Opinion

Standing by as Syria bleeds

Last weekend’s massacre of at least 108 Syrians in three villages near Homs was a “game changer,” according to Britain’s UN ambassador. It was an “eye opener,” said his German colleague. A “tipping point,” chimed in the UN and Arab League envoy to Syria, former Secretary General Kofi Annan.

It’s none of the above.

Despite President Obama’s renewed pleas to President Vladimir Putin, Russia will use its veto power to block any new action by the Security Council. And America’s onlypolicy now is UN-based — so forget about changing, awakening or tipping anything in Syria.

The Sunday massacre at the cluster of villages known as al-Houla culminates 14 months of atrocities in President Bashar al-Assad’s civil war, for a total of at least 12,000 deaths so far. This one was particularly gruesome: 49 children and 34 women were among the victims — many either shot at a close range or had their throats slit.

Grotesque YouTube videos and other documentation of the horrors moved France’s new president, Francois Hollande, to become the first Western leader to suggest a military intervention to oust Assad. But he still insists on authorization from the UN Security Council — where Russia (with its ally China) will say nyet.

Meanwhile Obama is reading polls that show little public appetite for new Mideast engagement. So America, the only power than can muster a coalition outside the Security Council, is instead leading behind European diplomats, UN careerists and — yes — Russia.

The New York Times reports that the administration is urging Putin to copy our semi-successful maneuvering on Yemen. There, Saudi and Western diplomats eased an ostensible US ally, President Ali Abdullah Saleh, out of power — while keeping our considerable anti-terror alliances in the country intact. Similarly, goes the pitch to Putin, Moscow could protect its interests in Syria even after helping us push out its client, Assad.

Putin’s not buying it. Russian diplomats told Security Council colleagues yesterday to forget about not only military authorization, but also about any new sanctions, including a Syrian arms embargo.

Russia’s deputy foreign minister, Gennady Gatilov, said in Moscow, “Consideration in the Security Council of any new measures to influence the situation now would be premature.”

Putin is concerned that if Assad goes, so will the Russian fleet’s remaining access to warm waters: the Syrian port of Tarsus. He’s probably right. Unlike Yemen’s complex situation, Syria’s civil war is at its core a struggle between Assad’s ruling minority sect, the Alawites, and the Sunni majority. It’s a winner-take-all battle, so an Alawite loss will likely be Moscow’s, too.

The battle lines are also regional. Shiite Iran and Hezbollah (its Lebanese satellite) arm, train and finance Assad’s forces; Sunni powers — Turkey, Saudi Arabia, Qatar — back the rebels. (The chaos also attracts pro-Sunni jihadis).
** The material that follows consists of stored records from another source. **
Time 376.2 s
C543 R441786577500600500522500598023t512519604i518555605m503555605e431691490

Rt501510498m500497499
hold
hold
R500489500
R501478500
Russia sends arms to Assad, even as the West preaches against “militarization” of Syria’s armed bloodbath andasWashington continues to play with that Russian “reset” button.

We’re left with nothing but the Annan plan for Syria — even though its central component, a “ceasefire,” never took effect, and even though the 300 UN monitors that Annan sent to Syria are reduced to counting the corpses.

Our UN ambassador, Susan Rice, has been the administration’s most vocal skeptic of the Annan plan. Yesterday she told reporters, “We may be beginning to see the wheels coming off of this bus.” But, like the rest of the administration, she has yet to pitch any other plan.

Any alternative to a diplomatic, UN-based Syria policy carries political risks that the administration plainly refuses to take on in this election year. So we’ll likely just pray for the wheels to stay on so we continue to ride this bus downhill. In neutral.

America and our allies will pay for it later on.